Albin F. Moschner
About Albin F. Moschner
Independent Board Member of the Nuveen Funds (including Nuveen Preferred & Income Opportunities Fund, ticker JPC), and Chair of the Closed-End Fund Committee. Born in 1952, he holds a B.E. in Electrical Engineering (City College of New York, 1974) and an M.S. in Electrical Engineering (Syracuse University, 1979). Career highlights include COO and CMO of Leap Wireless, President of Verizon Card Services, and CEO of Zenith Electronics; he founded Northcroft Partners, LLC in 2012. He joined the Nuveen Funds Board in 2016 and oversees 218 portfolios across the fund complex .
Past Roles
| Organization | Role | Tenure | Committees/Impact |
|---|---|---|---|
| Northcroft Partners, LLC | Founder & CEO | Since 2012 | Management consulting; operational, management, governance solutions . |
| Leap Wireless International | COO; prior CMO; Consultant | COO 2008–2011; CMO 2004–2008; Consultant 2011–2012 | Senior operating leadership in wireless services . |
| Verizon Communications (Verizon Card Services) | President | 2000–2003 | Led card services division . |
| One Point Communications | President, One Point Services | 1999–2000 | Business operations leadership . |
| Zenith Electronics | Director, President & CEO; earlier President & COO | CEO 1995–1996; President & COO 1994–1995 (various roles 1991–1996) | Turnaround/executive leadership in consumer electronics . |
| Diba, Incorporated | Vice Chairman of the Board | 1996–1997 | Internet technology provider governance . |
External Roles
| Organization | Role | Tenure | Notes |
|---|---|---|---|
| USA Technologies, Inc. | Chairman (2019); Director | 2012–2019 | Electronic payments for unattended retail; former board chair . |
| Wintrust Financial Corporation | Director | 1996–2016 | Regional banking; long-tenured financial services governance . |
| Kellogg School of Management (Advisory Board) | Emeritus member | 2018–present (member 1995–2018) | Business school advisory capacity . |
| Archdiocese of Chicago Financial Council (Advisory) | Emeritus member | 2018–present (member 2012–2018) | Non-profit financial oversight advisory . |
Board Governance
- Independence: Nuveen Funds state all nominees and current trustees, including Moschner, are not “interested persons” under the 1940 Act and have never been employees/directors of TIAA/Nuveen or affiliates; they are deemed Independent Board Members .

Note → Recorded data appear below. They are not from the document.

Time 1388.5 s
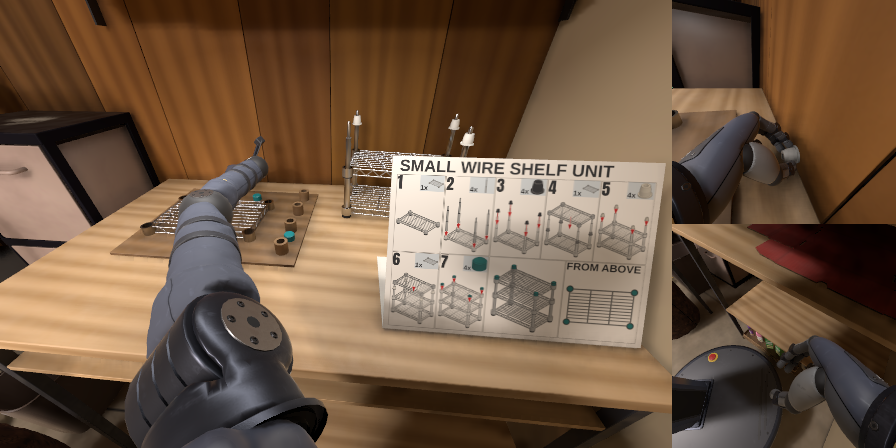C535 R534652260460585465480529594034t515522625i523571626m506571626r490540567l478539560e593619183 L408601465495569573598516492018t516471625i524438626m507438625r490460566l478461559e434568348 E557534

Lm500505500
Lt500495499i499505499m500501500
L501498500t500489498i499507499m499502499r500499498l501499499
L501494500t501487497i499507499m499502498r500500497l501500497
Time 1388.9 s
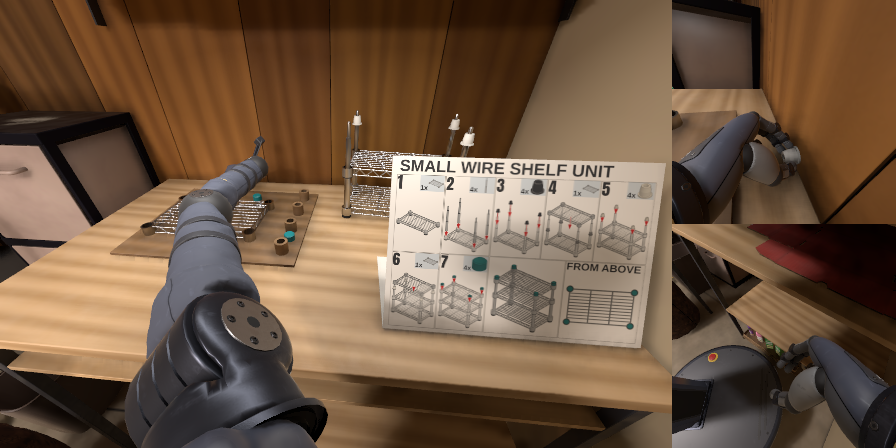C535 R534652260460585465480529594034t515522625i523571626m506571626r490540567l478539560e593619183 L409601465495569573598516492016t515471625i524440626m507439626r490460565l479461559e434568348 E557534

- Committee assignments and chair roles:
- Closed-End Fund Committee: Chair (focus on premiums/discounts, leverage, repurchases; discount workshops) .
- Compliance, Risk Management & Regulatory Oversight Committee: Member .
- Investment Committee: Member .
- Nominating & Governance Committee: Member .
- Audit: Not listed as a current member; however, designated an “audit committee financial expert” alongside select peers .
- Attendance: Each Board Member attended at least 75% of Board and committee meetings during the last fiscal year; meeting counts by fund are disclosed in Appendix C .
- Election and tenure (JPC-specific context):
- For funds with Preferred Shares (which include JPC – Nuveen Preferred & Income Opportunities), Moschner and Wolff are elected by holders of Preferred Shares; they were last elected on April 12, 2024 and are again nominees at the 2025 annual meeting .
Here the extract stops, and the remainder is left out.